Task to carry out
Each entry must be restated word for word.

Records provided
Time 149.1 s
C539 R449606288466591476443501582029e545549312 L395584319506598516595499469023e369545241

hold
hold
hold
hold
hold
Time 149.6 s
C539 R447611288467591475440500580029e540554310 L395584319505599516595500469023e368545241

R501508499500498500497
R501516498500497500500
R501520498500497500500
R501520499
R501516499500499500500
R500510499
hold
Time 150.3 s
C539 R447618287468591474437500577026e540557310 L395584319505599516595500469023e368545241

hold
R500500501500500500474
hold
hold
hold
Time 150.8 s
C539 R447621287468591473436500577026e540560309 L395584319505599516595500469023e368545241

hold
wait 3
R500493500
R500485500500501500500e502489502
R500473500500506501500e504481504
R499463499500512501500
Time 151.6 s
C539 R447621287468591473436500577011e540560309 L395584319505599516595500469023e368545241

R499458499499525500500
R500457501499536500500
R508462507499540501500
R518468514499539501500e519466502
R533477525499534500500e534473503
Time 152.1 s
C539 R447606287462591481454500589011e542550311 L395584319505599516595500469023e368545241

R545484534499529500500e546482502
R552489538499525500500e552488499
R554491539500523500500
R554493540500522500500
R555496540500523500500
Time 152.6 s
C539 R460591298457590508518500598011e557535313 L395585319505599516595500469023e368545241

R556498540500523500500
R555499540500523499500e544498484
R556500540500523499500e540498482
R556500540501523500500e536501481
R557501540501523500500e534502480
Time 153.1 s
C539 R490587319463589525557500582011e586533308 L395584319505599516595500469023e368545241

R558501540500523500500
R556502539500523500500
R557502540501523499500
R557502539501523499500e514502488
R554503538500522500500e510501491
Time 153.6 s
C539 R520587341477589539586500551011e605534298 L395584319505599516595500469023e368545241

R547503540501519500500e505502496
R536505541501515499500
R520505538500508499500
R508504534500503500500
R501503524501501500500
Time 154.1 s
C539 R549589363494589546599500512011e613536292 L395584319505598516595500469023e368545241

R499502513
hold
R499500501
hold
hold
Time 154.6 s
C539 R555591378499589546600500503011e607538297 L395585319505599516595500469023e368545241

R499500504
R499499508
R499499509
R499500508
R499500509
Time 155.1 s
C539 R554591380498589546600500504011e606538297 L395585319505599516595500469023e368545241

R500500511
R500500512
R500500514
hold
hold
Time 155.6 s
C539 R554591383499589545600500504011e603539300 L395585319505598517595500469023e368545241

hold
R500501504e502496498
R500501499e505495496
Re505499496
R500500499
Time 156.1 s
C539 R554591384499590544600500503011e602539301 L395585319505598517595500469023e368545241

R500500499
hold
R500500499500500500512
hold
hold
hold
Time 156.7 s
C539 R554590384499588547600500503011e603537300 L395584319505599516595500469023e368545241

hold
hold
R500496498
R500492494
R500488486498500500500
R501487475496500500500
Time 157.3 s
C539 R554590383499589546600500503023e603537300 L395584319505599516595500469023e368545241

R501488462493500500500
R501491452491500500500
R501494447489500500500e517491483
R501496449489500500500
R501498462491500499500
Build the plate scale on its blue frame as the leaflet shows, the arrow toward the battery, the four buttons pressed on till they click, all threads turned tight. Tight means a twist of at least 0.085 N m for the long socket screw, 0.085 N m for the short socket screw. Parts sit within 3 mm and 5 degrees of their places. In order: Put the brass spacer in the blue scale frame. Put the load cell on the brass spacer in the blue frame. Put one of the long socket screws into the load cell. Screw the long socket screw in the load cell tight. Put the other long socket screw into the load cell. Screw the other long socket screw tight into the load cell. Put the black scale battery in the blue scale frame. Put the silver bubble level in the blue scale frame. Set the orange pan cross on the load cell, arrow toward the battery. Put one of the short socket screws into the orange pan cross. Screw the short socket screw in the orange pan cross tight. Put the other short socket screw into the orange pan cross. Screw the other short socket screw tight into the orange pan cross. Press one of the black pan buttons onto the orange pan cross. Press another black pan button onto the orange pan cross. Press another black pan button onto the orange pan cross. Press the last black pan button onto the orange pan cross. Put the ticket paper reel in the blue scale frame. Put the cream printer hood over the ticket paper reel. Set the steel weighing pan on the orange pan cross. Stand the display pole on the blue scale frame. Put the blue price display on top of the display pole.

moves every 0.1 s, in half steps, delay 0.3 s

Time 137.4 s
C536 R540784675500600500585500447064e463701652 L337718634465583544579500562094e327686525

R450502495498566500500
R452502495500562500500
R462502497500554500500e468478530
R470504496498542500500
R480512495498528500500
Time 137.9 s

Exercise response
Time 149.1 s
C539 R449606288466591476443501582029e545549312 L395584319506598516595499469023e369545241

hold
hold
hold
hold
hold
Time 149.6 s
C539 R447611288467591475440500580029e540554310 L395584319505599516595500469023e368545241

R501508499500498500497
R501516498500497500500
R501520498500497500500
R501520499
R501516499500499500500
R500510499
hold
Time 150.3 s
C539 R447618287468591474437500577026e540557310 L395584319505599516595500469023e368545241

hold
R500500501500500500474
hold
hold
hold
Time 150.8 s
C539 R447621287468591473436500577026e540560309 L395584319505599516595500469023e368545241

hold
wait 3
R500493500
R500485500500501500500e502489502
R500473500500506501500e504481504
R499463499500512501500
Time 151.6 s
C539 R447621287468591473436500577011e540560309 L395584319505599516595500469023e368545241

R499458499499525500500
R500457501499536500500
R508462507499540501500
R518468514499539501500e519466502
R533477525499534500500e534473503
Time 152.1 s
C539 R447606287462591481454500589011e542550311 L395584319505599516595500469023e368545241

R545484534499529500500e546482502
R552489538499525500500e552488499
R554491539500523500500
R554493540500522500500
R555496540500523500500
Time 152.6 s
C539 R460591298457590508518500598011e557535313 L395585319505599516595500469023e368545241

R556498540500523500500
R555499540500523499500e544498484
R556500540500523499500e540498482
R556500540501523500500e536501481
R557501540501523500500e534502480
Time 153.1 s
C539 R490587319463589525557500582011e586533308 L395584319505599516595500469023e368545241

R558501540500523500500
R556502539500523500500
R557502540501523499500
R557502539501523499500e514502488
R554503538500522500500e510501491
Time 153.6 s
C539 R520587341477589539586500551011e605534298 L395584319505599516595500469023e368545241

R547503540501519500500e505502496
R536505541501515499500
R520505538500508499500
R508504534500503500500
R501503524501501500500
Time 154.1 s
C539 R549589363494589546599500512011e613536292 L395584319505598516595500469023e368545241

R499502513
hold
R499500501
hold
hold
Time 154.6 s
C539 R555591378499589546600500503011e607538297 L395585319505599516595500469023e368545241

R499500504
R499499508
R499499509
R499500508
R499500509
Time 155.1 s
C539 R554591380498589546600500504011e606538297 L395585319505599516595500469023e368545241

R500500511
R500500512
R500500514
hold
hold
Time 155.6 s
C539 R554591383499589545600500504011e603539300 L395585319505598517595500469023e368545241

hold
R500501504e502496498
R500501499e505495496
Re505499496
R500500499
Time 156.1 s
C539 R554591384499590544600500503011e602539301 L395585319505598517595500469023e368545241

R500500499
hold
R500500499500500500512
hold
hold
hold
Time 156.7 s
C539 R554590384499588547600500503011e603537300 L395584319505599516595500469023e368545241

hold
hold
R500496498
R500492494
R500488486498500500500
R501487475496500500500
Time 157.3 s
C539 R554590383499589546600500503023e603537300 L395584319505599516595500469023e368545241

R501488462493500500500
R501491452491500500500
R501494447489500500500e517491483
R501496449489500500500
R501498462491500499500
Build the plate scale on its blue frame as the leaflet shows, the arrow toward the battery, the four buttons pressed on till they click, all threads turned tight. Tight means a twist of at least 0.085 N m for the long socket screw, 0.085 N m for the short socket screw. Parts sit within 3 mm and 5 degrees of their places. In order: Put the brass spacer in the blue scale frame. Put the load cell on the brass spacer in the blue frame. Put one of the long socket screws into the load cell. Screw the long socket screw in the load cell tight. Put the other long socket screw into the load cell. Screw the other long socket screw tight into the load cell. Put the black scale battery in the blue scale frame. Put the silver bubble level in the blue scale frame. Set the orange pan cross on the load cell, arrow toward the battery. Put one of the short socket screws into the orange pan cross. Screw the short socket screw in the orange pan cross tight. Put the other short socket screw into the orange pan cross. Screw the other short socket screw tight into the orange pan cross. Press one of the black pan buttons onto the orange pan cross. Press another black pan button onto the orange pan cross. Press another black pan button onto the orange pan cross. Press the last black pan button onto the orange pan cross. Put the ticket paper reel in the blue scale frame. Put the cream printer hood over the ticket paper reel. Set the steel weighing pan on the orange pan cross. Stand the display pole on the blue scale frame. Put the blue price display on top of the display pole.

moves every 0.1 s, in half steps, delay 0.3 s

Time 137.4 s
C536 R540784675500600500585500447064e463701652 L337718634465583544579500562094e327686525

R450502495498566500500
R452502495500562500500
R462502497500554500500e468478530
R470504496498542500500
R480512495498528500500
Time 137.9 s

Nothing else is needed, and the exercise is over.